Derelict land has been earmarked for new housing developments, but it’s a costly and lengthy process. Freeing up existing stock is both quicker and cheaper, and each completion allows a household to move off of those waiting lists.
The council issued thousands of letters last year to the owners of disused homes asking them to bring them back into use. The response rate was just 10 per cent, but the council says its empty homes officers “feel that the exercise was worthwhile” because it raised awareness of the problem and “will have had a positive impact” on some owners.
As housing convener, Kelly fronted the push. And he “definitely” feels pressure to get results. “There’s massive pressure on all the services,” he says. “I definitely feel the pressure to deliver on that because you see the issues with constituents on a weekly and daily basis, where people don’t have a suitable home to live in because of damp or mould, or they can’t afford their rent in private accommodation and they’re having to declare homelessness.
There's nothing they're saying that we're not doing
“The way the economy has gone, even people who were comfortable five or six years ago are feeling a real impact. It’s causing pressures throughout, from the extremes of poverty and homelessness right through to people who have considered themselves comfortably-off.”
There is no shortage of criticism of Glasgow’s handling of the problem, but Kelly says he has “never taken any of that personally, because I know we are doing everything we can do within the money and suite of powers we have”.
“There’s nothing they’re saying that we’re not doing,” he says of the critics.
It typically takes around 18 months for a CPO to complete, and it’s not always a successful process. The deals must be confirmed by ministers, and research by the SEHP found that disinterest by registered social landlords, whether on the grounds of property type, location or another factor, can stymie the process. It also noted that “many long-term empty homes that are a blight on communities or subject to environmental health problems may not be suitable as social or affordable housing”, meaning that a range of solutions must be used.
Still, Tahmina Nizam, SEHP national manager, is positive about the opportunities presented. “We know empty homes won’t solve the housing emergency on their own but bringing them back into use is an environmentally friendly and cost-effective way to meet housing needs, so it’s clear they have a significant role to play,” she said in the body’s recent report.
However, she said “strategic focus and sustained investment is needed if we’re to continue to build on the excellent work that’s already under way”. “Each empty home can change the life of an individual or family, but collectively they have the potential to transform Scotland’s housing landscape,” she went on.
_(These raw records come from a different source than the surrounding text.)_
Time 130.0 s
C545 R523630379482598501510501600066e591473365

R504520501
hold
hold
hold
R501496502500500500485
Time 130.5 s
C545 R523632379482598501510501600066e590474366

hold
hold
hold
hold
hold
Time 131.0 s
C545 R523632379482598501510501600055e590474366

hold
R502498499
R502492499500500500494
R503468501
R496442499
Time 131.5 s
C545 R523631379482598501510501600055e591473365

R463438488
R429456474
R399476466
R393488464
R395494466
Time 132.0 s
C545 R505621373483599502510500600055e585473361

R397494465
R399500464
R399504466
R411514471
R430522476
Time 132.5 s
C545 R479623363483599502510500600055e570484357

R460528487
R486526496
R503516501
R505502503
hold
Officers are currently trying to unlock the potential of five more homes in Glasgow through CPOs, with processes under way to get Scottish Government support. They include a tenement flat in Cardonald which has caused water ingress damage to the businesses beneath it, and fire-damaged homes in Dennistoun which have been neglected for around a decade. Those third-floor properties have become a “blight” on neighbouring homes, the council said, and – subject to approval by ministers – Milnbank Housing Association is ready to take them on for homeless accommodation.
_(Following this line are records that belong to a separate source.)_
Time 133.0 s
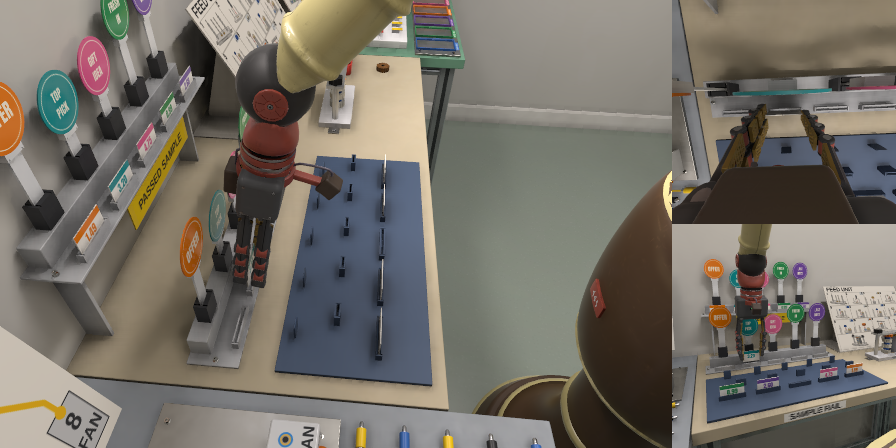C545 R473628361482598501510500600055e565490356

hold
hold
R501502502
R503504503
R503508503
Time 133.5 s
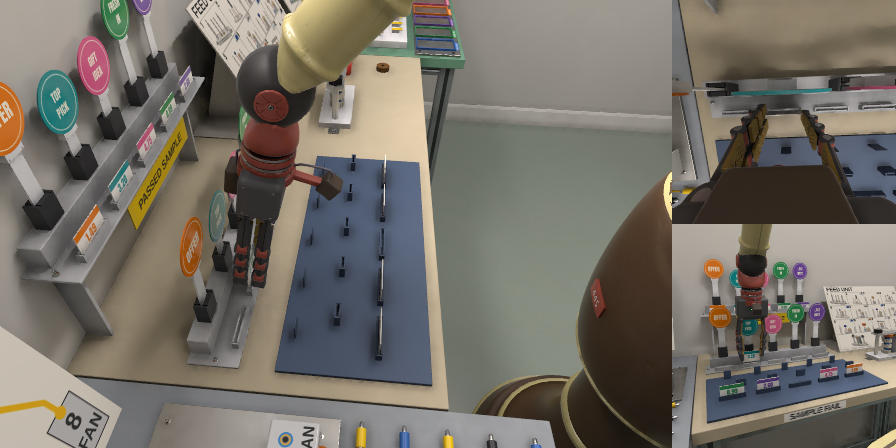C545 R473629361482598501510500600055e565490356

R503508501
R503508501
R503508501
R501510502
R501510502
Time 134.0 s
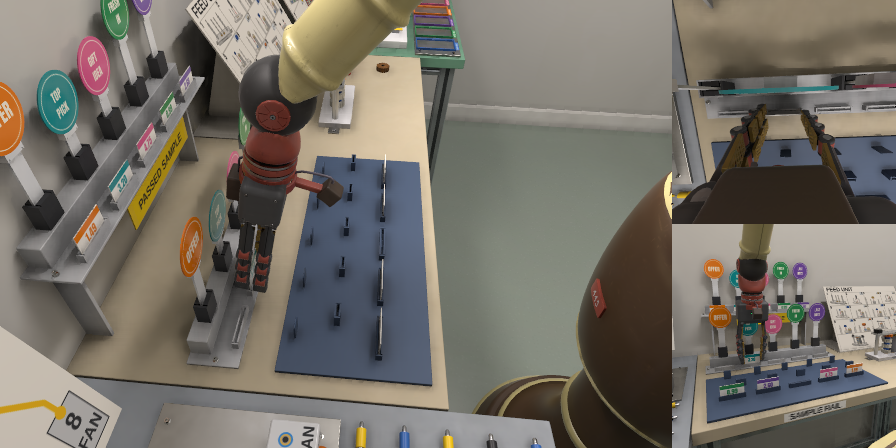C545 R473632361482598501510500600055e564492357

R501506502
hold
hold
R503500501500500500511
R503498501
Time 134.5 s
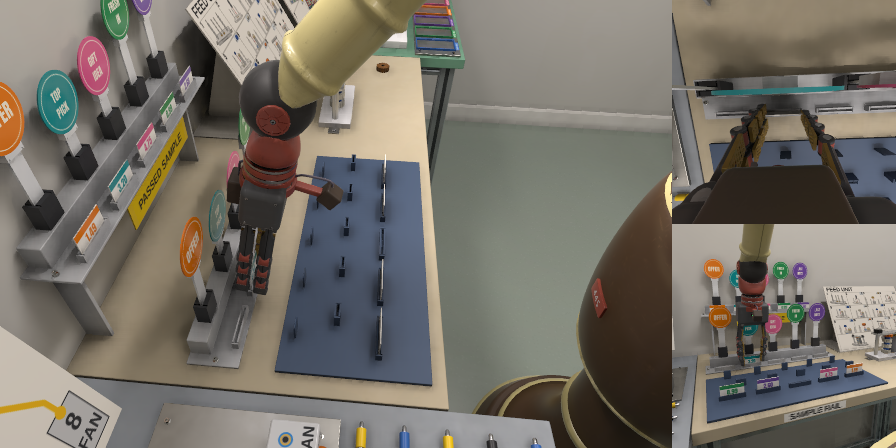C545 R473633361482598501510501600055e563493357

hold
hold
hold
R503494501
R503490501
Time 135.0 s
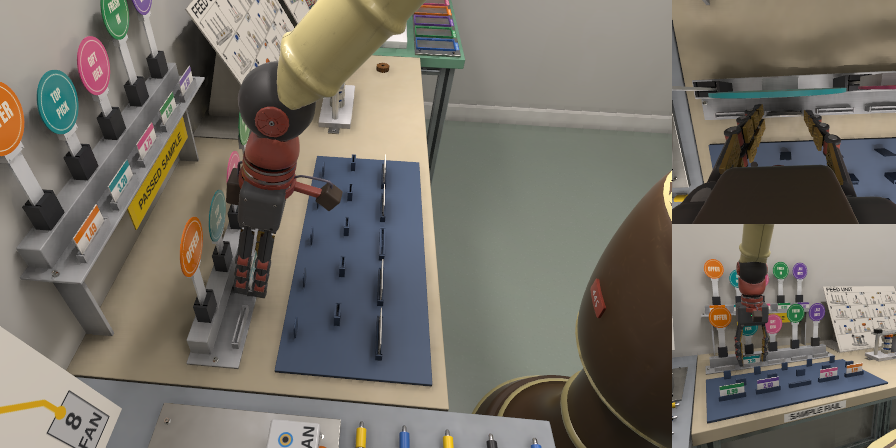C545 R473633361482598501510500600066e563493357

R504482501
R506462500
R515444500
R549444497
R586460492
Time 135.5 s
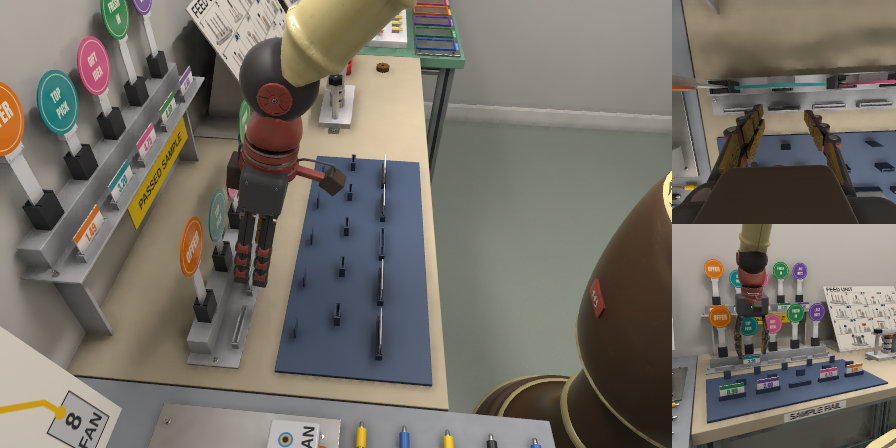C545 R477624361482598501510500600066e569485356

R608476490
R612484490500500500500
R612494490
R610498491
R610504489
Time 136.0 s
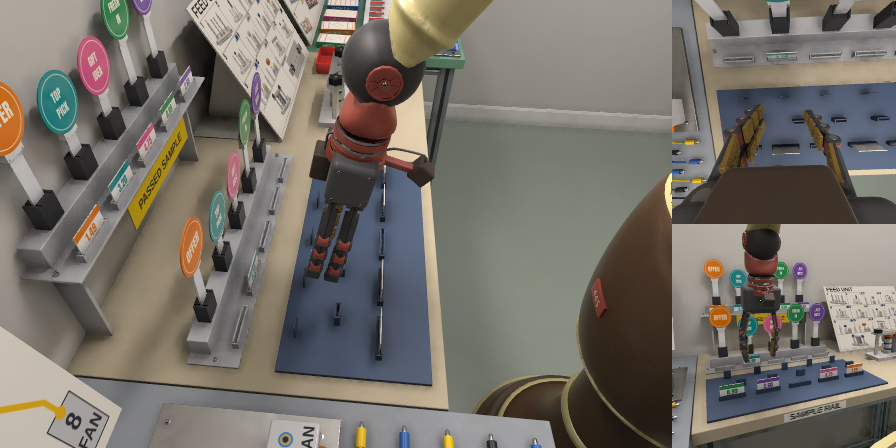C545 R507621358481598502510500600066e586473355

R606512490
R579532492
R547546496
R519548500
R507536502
Work on the Lion Chambers isn’t at that level yet. But Kelly and his team believe targeting disused commercial property in the city centre provides yet more potential for transformation. “We’re looking for housing-led solutions”, he says of efforts to address pressures in the city, and the council is working with the Glasgow Building Preservation Trust to chart a way forward.
If it is to happen, it will require patient and detailed graft, not least in tracking down the various owners of the eight-floor premises. A feasibility study is under way. Success will take, Kelly says, “a big chunk of money” to bring the place up to modern standards. “We are working through it,” he says.